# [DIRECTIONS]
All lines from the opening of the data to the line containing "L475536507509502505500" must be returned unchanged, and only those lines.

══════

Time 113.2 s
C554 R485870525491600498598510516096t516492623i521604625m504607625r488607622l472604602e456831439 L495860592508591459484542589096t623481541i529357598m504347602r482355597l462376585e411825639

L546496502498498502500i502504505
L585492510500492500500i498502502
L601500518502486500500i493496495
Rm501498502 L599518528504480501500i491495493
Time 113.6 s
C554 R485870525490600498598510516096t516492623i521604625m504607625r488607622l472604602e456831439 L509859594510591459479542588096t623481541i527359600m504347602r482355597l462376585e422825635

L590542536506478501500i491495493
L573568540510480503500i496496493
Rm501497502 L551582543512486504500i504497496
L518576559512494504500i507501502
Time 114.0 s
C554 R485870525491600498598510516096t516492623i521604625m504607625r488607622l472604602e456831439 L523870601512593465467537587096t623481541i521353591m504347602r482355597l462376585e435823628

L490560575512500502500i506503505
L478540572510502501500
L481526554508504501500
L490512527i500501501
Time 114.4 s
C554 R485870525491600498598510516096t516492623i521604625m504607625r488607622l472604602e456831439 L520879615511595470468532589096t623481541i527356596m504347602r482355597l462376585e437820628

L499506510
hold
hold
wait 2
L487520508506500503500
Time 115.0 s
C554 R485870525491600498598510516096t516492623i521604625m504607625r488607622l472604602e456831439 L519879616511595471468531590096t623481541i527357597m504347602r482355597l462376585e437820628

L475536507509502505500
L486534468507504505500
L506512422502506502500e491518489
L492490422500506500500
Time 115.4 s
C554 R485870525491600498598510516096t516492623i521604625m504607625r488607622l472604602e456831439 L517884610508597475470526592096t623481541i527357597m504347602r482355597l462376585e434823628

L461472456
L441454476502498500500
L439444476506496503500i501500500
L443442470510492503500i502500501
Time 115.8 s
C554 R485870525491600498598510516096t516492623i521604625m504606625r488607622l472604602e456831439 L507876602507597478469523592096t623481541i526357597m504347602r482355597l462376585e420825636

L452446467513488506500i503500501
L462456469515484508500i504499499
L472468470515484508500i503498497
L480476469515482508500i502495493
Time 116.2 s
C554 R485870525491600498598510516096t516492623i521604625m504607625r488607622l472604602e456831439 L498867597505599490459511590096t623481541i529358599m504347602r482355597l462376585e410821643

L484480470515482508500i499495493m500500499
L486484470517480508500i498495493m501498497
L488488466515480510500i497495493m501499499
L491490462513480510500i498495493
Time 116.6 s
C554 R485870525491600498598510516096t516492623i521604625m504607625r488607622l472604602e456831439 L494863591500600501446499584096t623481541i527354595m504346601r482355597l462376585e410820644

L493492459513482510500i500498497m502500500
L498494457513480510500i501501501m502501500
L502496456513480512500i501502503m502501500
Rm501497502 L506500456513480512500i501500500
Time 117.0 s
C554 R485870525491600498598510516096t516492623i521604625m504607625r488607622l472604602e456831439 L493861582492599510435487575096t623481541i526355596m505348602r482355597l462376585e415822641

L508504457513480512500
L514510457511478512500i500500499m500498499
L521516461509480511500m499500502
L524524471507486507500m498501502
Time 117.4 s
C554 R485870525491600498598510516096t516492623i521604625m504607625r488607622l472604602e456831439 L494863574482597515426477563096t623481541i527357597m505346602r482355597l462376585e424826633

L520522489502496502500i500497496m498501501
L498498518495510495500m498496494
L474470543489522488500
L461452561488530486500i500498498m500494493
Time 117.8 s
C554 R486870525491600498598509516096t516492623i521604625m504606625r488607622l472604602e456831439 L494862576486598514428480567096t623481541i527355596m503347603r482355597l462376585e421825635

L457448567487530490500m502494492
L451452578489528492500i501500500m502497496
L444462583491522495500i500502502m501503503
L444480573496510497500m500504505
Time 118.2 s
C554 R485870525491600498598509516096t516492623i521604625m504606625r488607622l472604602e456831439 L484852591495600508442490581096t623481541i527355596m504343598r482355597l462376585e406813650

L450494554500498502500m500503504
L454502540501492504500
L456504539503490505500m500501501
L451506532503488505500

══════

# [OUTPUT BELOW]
Time 113.2 s
C554 R485870525491600498598510516096t516492623i521604625m504607625r488607622l472604602e456831439 L495860592508591459484542589096t623481541i529357598m504347602r482355597l462376585e411825639

L546496502498498502500i502504505
L585492510500492500500i498502502
L601500518502486500500i493496495
Rm501498502 L599518528504480501500i491495493
Time 113.6 s
C554 R485870525490600498598510516096t516492623i521604625m504607625r488607622l472604602e456831439 L509859594510591459479542588096t623481541i527359600m504347602r482355597l462376585e422825635

L590542536506478501500i491495493
L573568540510480503500i496496493
Rm501497502 L551582543512486504500i504497496
L518576559512494504500i507501502
Time 114.0 s
C554 R485870525491600498598510516096t516492623i521604625m504607625r488607622l472604602e456831439 L523870601512593465467537587096t623481541i521353591m504347602r482355597l462376585e435823628

L490560575512500502500i506503505
L478540572510502501500
L481526554508504501500
L490512527i500501501
Time 114.4 s
C554 R485870525491600498598510516096t516492623i521604625m504607625r488607622l472604602e456831439 L520879615511595470468532589096t623481541i527356596m504347602r482355597l462376585e437820628

L499506510
hold
hold
wait 2
L487520508506500503500
Time 115.0 s
C554 R485870525491600498598510516096t516492623i521604625m504607625r488607622l472604602e456831439 L519879616511595471468531590096t623481541i527357597m504347602r482355597l462376585e437820628

L475536507509502505500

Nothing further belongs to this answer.